Я заметил, что младшее поколение колледжских ученых с такой скоростью движется вправо, что пережитки, вроде меня, окажутся здесь скоро совсем не у места. Скэффингтон выслушал это без улыбки. Он был ревностным католиком, по-моему, еще более набожным, чем Том Орбэлл, с той лишь разницей, что он не имел привычки выставлять напоказ свою религиозность. Кроме того, он был тори, так же как и Том Орбэлл. Надо сказать, что моя шпилька попала почти в самую точку. Большинство молодых членов – во всяком случае, те из них, которые вообще задумывались над вопросами политики, – были консерваторами. За обедом разговор часто вертелся вокруг воскрешенных Томом и его приятелями апологетов реакции, вроде де Мэстра и Бональда. Все это мало задевало меня, но меня задел тон, каким Скэффингтон отозвался о политических взглядах Говарда.

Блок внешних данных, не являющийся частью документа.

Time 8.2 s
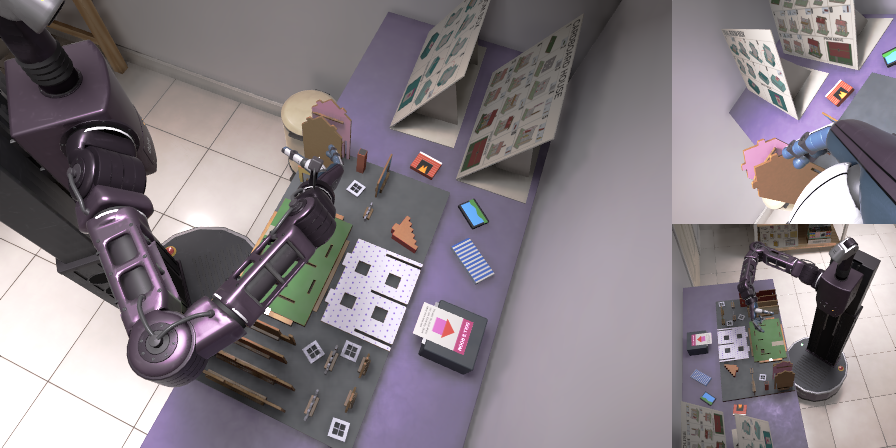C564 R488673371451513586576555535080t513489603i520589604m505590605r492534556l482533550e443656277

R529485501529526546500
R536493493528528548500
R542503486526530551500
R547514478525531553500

И все же, слушая дальнейшее пояснение Мартина, я не мог не подумать, что, пожалуй, трудно было бы проявить большую тщательность при разборе этого подлога. Когда Говард сделал свое обвинительно-оправдательное заявление, старейшины, несмотря на то что трудно было представить себе более нелепое измышление, настояли на дальнейшем разборе дела, как будто возможность подлога со стороны Пелэрета была допустима. Душеприказчиков старика попросили передать в колледж его черновики – просьба совершенно законная, поскольку все свое имущество он завещал колледжу. Он, между прочим, оставил тридцать пять тысяч фунтов, и Найтингэйл хотел вложить эти деньги в строительный фонд, назвав его именем Пелэрета.

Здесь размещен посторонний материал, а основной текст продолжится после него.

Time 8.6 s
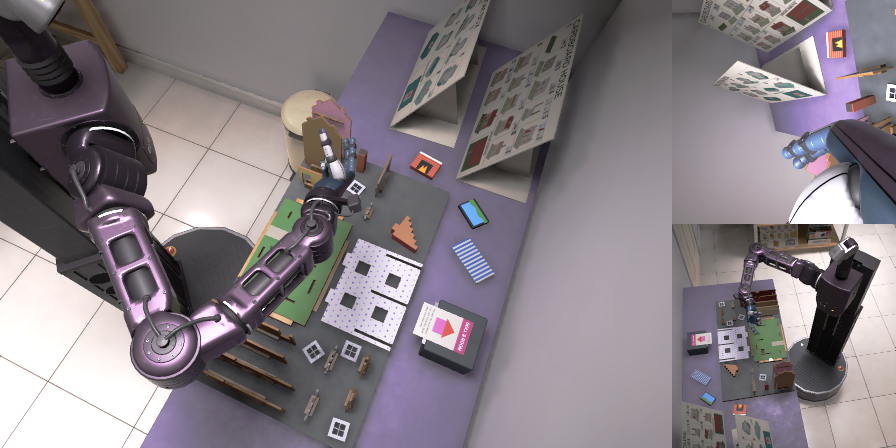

– Для семьи это было настоящей оплеухой, – сказал Скэффингтон. Тут обнаружился неизвестный мне прежде факт – его жена оказалась племянницей Пелэрета.
Тетради, научные труды, разрозненные записи результатов произведенных опытов поступали в канцелярию колледжа пачками и, после того как Найтингэйл и Скэффингтон внимательно просматривал их, складывались в архив. Если бы утверждение Говарда имело под собой хоть какую-то почву, признаки сфабрикованных данных обязательно проскользнули бы в какой-нибудь из последних тетрадей – в этом не сомневался никто из ученых. Признаков таких обнаружено не было. Не только Скэффингтон и Найтингэйл, но и Фрэнсис Гетлиф с Мартином и другие ученые, работавшие над аналогичными проблемами, просматривали эти тетради. Все дифракционные фотографии старика, сделанные им самим или его ближайшими сотрудниками, изучались миллиметр за миллиметром.